I am using Bison/Flex parser/lexer to generate a different syntax. It  
turns out to be a good help not having to implement the back-end.

>> I decided to implement the construct (lambda (x_1 ... x_k . y)
>> f)
>
> What syntax is that expression in?  In Scheme syntax, it's a lambda  
> that
> returns a value that is apparently unrelated to any of the arguments,
> and so could equally well be written as (lambda ignored-args f).

I implement it using Guile C calls, and when constructing using
scm_list_3(scm_sym_lambda, x, f), it turns out that x = (x_1 ... x_k .  
y) is an improper list.

>> using an improper list (x_1 ... x_k . y); when it is a proper list,
>> one just gets the fixed number of arguments construct.
>>
>> Then the object (x_1 ... x_k . y) also become available, so it is
>> possible to form
>>  (define f (lambda (x_1 ... x_k . y) (x_1 ... x_k . y)))
>
> How is this different from
>
>  (define f (lambda args args))
>
> ?

The form (x_1 ... x_k . y) is an improper list that requires at least  
k arguments, and the rest given arguments are put into y as a list.

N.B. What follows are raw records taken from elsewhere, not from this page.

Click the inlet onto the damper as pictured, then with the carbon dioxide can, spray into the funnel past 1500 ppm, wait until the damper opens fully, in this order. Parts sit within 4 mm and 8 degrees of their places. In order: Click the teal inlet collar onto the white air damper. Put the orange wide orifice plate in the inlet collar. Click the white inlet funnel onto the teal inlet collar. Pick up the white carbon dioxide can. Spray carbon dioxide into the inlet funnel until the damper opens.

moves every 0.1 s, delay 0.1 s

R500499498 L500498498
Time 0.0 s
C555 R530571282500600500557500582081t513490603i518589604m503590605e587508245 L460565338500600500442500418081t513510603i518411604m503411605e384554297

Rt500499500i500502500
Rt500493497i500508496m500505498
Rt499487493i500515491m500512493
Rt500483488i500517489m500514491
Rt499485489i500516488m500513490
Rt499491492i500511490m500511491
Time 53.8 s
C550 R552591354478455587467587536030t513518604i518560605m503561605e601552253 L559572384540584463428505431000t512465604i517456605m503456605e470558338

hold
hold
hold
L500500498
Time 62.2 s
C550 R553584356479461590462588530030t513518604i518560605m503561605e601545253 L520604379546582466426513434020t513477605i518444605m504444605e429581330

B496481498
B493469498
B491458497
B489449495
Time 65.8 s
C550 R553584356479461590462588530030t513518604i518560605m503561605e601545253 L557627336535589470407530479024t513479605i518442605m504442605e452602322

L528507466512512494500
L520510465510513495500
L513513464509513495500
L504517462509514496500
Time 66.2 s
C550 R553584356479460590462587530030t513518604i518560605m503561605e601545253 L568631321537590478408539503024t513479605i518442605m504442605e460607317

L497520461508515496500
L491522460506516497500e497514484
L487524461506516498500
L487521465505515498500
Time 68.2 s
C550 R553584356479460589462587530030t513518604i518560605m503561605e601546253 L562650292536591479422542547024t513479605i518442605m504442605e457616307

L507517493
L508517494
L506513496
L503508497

>> Then one would expect f(a_1, ..., a_n), for n >= k, to be (a_1, ...,
>> a_n) - this a form of the identity.
>>
>> So to get this effect, I need a function g that can call improper
>> lists (g x_1, ..., x_k . y), where y is a list.
>
> As Dan pointed out, that is not an improper list.  It's a proper list.

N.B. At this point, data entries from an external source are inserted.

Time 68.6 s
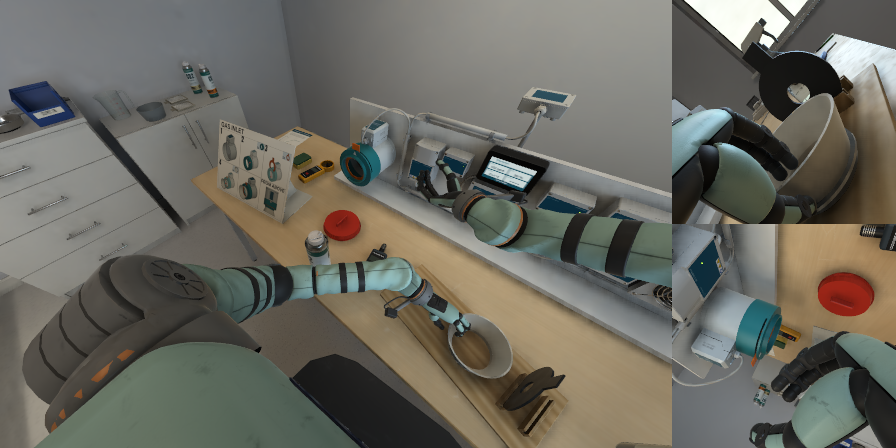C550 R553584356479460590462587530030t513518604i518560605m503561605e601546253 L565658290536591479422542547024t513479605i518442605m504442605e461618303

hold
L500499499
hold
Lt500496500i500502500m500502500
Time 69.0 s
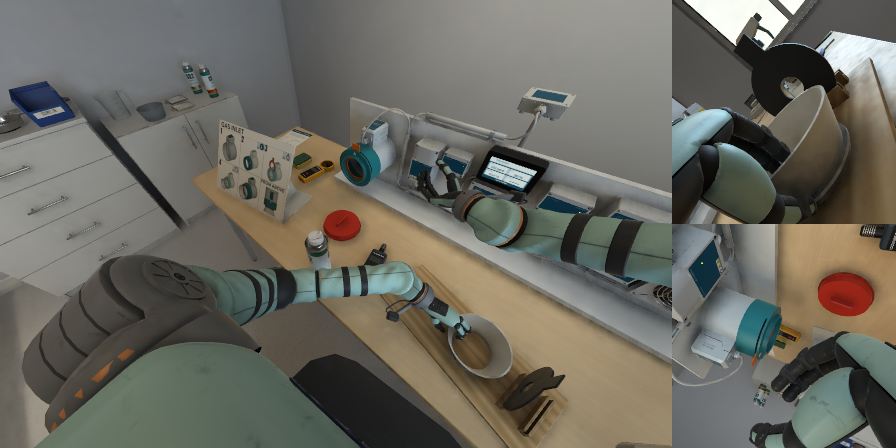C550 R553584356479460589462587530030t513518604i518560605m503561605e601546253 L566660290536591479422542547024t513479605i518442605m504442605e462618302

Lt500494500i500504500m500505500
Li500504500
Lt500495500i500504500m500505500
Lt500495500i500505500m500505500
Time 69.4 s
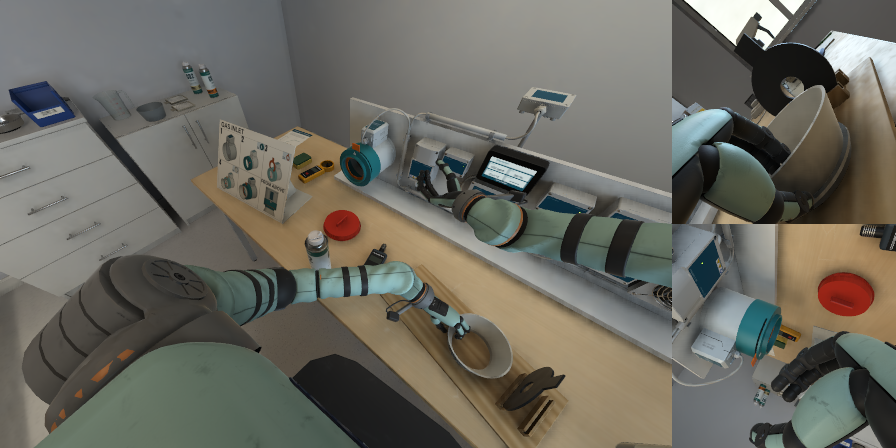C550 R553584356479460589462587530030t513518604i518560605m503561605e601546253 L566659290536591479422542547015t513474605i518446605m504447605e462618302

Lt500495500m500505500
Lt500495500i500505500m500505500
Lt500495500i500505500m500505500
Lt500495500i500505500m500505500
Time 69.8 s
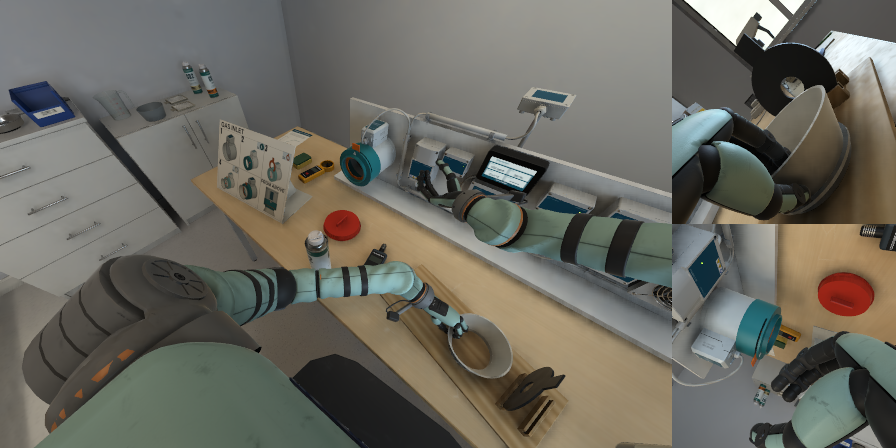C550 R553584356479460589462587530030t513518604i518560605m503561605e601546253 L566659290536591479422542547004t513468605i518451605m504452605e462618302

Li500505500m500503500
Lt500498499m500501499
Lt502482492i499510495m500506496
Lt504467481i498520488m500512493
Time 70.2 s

That would be true if the evaluator does not try to evaluate the  
expression before the substitution of y. That works in the case of a  
freestanding (g x_1 ... x_k . y), but for some reason not in the form
   (lambda (x_1 ... x_k . y) (g x_1 ... x_k . y))

I do not know why.

> In the hope that these questions might be useful to at least one of  
> us...

I do not know what that means.

Re: Backquote simplification

[Neil Jerram]

Hi Hans,

To reply quickly to one point in your email...  (I'll ponder the rest
later.)

Hans Aberg <haberg-1@telia.com> writes:

> On 11 Dec 2010, at 01:25, Neil Jerram wrote:
>
>> In the hope that these questions might be useful to at least one of
>> us...
>
> I do not know what that means.

I meant that I'm sure I don't understand yet what you're doing, and
hence that the answers might help me; and that there was a possibility
that you might not be understanding some things, and that in that case
the discussion might help you too.

Regards,
        Neil

Re: Backquote simplification

[Hans Aberg]

On 11 Dec 2010, at 11:01, Neil Jerram wrote:

> To reply quickly to one point in your email...  (I'll ponder the rest
> later.)

Whenever you so want.

>>> In the hope that these questions might be useful to at least one of
>>> us...
>>
>> I do not know what that means.
>
> I meant that I'm sure I don't understand yet what you're doing, and
> hence that the answers might help me; and that there was a possibility
> that you might not be understanding some things, and that in that case
> the discussion might help you too.

Yes, the replies are helpful, though I am programming also directly  
with Guile C calls involving unevaluated expressions.